Напоследок приближились мы к меновному двору, в который вступя, были окружены множеством народа. Отовсюду кричали: где они! Где они! И как знакомые по некоторым приметам меня узнали, то бросились с неизъяснимою радостию целовать, и орошая потоками лиющихся слез, едва не задушили. Сие есть обыкновенное там встречание вывозимых из плена! До того, повторяю, было ожесточено сердце, что я только дивился написанной на их лицах радости и дружеской их приязни; внутри же себя не чувствовал никакой перемены: укоренившийся ли страх, или другое что было сему причиною, того и до сих пор не разберу»29.

В тот же день С.В. Большой, одетый по-киргизски, при сабле, с обритой головой, в сопровождении 50 киргизов и султана Ширгазы был представлен Оренбургскому военному губернатору, князю Григорию Семеновичу Волконскому30.

«4 числа октября, - заканчивает свои воспоминания Большой, - будучи облагодетельствован от Его Сиятельства щедрою рукою, и вруча честным киргизцам для доставления прежним хозяевам некоторые гостинцы, отправился я в путь, взяв с собою вывезенного из плена денщика Никифора Васильева.

18-го Рязанской губернии Пронского уезда в селе Чернобаево сподобил меня Господь чрез 16 лет увидеть дом родительский. Престарелый родитель мой и родительница приняли меня с несказанною радостию, и сделали пристойное угощение, пригласив на тот случай всех родственников. На сем семейственном празднестве пролили мы молитвы ко всеобщему отцу и благодетелю, Богу»31.

Савва Большой застал отца настоятелем Никольской церкви. 1 октября 1807 г. того сменил сын, Иван Васильевич, получивший фамилию Чернобаевского32.

Погостив в родительском доме, С.В. Большой 5 января 1805 вернулся к исполнению своей должности при Горном кадетском корпусе, однако, 31 июля того же года был уволен от службы по прошению.
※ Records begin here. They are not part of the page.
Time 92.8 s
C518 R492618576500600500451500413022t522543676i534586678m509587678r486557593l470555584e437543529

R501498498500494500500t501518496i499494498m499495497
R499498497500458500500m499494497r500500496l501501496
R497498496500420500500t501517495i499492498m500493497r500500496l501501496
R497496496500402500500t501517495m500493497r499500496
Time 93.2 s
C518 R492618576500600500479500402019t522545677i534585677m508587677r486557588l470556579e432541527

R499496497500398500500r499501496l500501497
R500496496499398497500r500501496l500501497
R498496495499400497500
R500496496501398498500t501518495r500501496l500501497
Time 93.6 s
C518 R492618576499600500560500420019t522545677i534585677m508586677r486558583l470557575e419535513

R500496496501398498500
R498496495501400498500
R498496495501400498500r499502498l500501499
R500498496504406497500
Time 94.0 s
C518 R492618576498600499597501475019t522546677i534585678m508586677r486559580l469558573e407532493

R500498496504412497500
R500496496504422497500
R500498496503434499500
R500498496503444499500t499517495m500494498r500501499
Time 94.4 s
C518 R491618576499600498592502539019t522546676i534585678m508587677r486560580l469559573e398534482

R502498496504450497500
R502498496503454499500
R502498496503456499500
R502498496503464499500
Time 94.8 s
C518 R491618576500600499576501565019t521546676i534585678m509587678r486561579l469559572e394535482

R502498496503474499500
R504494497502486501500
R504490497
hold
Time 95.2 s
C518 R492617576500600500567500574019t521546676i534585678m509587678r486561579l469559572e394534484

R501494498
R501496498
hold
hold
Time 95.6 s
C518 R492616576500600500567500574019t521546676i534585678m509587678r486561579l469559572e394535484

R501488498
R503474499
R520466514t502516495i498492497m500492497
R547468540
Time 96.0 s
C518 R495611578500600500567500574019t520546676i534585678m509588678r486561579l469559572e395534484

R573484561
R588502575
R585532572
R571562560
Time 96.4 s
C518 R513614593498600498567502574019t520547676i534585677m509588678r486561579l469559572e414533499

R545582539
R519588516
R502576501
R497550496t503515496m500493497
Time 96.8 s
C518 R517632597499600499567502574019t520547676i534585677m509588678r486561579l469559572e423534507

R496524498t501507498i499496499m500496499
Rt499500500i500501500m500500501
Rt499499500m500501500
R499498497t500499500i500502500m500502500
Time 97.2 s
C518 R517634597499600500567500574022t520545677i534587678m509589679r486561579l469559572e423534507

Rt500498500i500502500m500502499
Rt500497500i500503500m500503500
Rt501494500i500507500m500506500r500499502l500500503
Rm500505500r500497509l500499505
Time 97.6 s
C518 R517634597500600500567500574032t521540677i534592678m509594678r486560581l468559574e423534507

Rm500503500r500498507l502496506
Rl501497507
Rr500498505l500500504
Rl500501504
Именной императорский указ от 2 августа гласил: «в уважение усердной службы. слабости здоровья и нещастии претерпенных им во время десятимесячного пребывания в плену у киргис кайсаков, обратить в пенсион по смерть из Государственного казначейства полное по последнему месту получаемое им жалованье»33.

Таким образом, к 35 годам приключения доктора Саввы Большого закончились. Он был свободен от службы, имел потомственное дворянство и полное материальное обеспечение – завидное положение, позволившее ему отныне вести мирную жизнь на родине. В это время приключения капитана Головнина еще только начинались…

В начале лета 1809 г., когда шлюп «Диана», ускользнув от англичан, пересекал Индийский океан, Савва Васильевич Большой готовился к свадьбе. Невесту он нашел в среде хорошо знакомого ему мелкопоместного дворянства чернобаевского прихода. Анисья Трофимовна Потулова была дочерью поручика и лейб-кампанца Трофима Андреевича Потулова, умершего в 1775 г. Невеста была небогата – по 4-й ревизии (30 мая 1782 г.) за ней в сельце Кудрине состояло 9 душ мужского и 7 женского пола. Но и понятие бедности относительно – среди крепостных А.Т. Потуловой имелась, например, деревни Шевцовой дворянская дочь Прасковья Федоровна Шевцова, своей волей пошедшая замуж за крепостного Алексея Федорова34.

Как сообщает метрическая запись: «2 июля 1809 г. села Чернобаева доктор и надворный советник Савва Васильев сын Большой, 39 лет, понял за себя дворянскую девицу Анисью Трафимову дочь Потулову, 35 лет, оба они первым браком. Поручители были того ж села помещик Алексей Наумов сын Потулов и села Истобников деревни Прибыток капитан Петр Селиверстов сын Стерлигов»35.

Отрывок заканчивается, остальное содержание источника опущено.